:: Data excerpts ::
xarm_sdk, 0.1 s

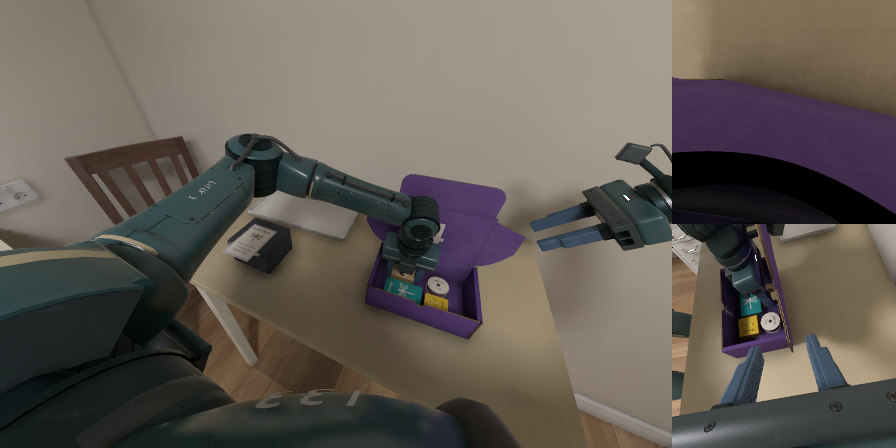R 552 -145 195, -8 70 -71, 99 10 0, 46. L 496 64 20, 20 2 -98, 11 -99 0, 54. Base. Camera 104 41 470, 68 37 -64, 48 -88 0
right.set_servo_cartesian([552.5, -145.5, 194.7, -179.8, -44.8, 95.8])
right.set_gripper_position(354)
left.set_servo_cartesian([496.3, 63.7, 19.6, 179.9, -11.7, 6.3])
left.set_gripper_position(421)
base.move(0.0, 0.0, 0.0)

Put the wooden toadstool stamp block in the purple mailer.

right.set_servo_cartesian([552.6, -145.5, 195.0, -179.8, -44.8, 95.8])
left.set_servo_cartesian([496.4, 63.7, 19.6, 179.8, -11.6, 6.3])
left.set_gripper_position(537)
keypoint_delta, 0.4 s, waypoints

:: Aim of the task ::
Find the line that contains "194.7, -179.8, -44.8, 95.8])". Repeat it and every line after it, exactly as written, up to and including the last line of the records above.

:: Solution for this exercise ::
right.set_servo_cartesian([552.5, -145.5, 194.7, -179.8, -44.8, 95.8])
right.set_gripper_position(354)
left.set_servo_cartesian([496.3, 63.7, 19.6, 179.9, -11.7, 6.3])
left.set_gripper_position(421)
base.move(0.0, 0.0, 0.0)

Put the wooden toadstool stamp block in the purple mailer.

right.set_servo_cartesian([552.6, -145.5, 195.0, -179.8, -44.8, 95.8])
left.set_servo_cartesian([496.4, 63.7, 19.6, 179.8, -11.6, 6.3])
left.set_gripper_position(537)
keypoint_delta, 0.4 s, waypoints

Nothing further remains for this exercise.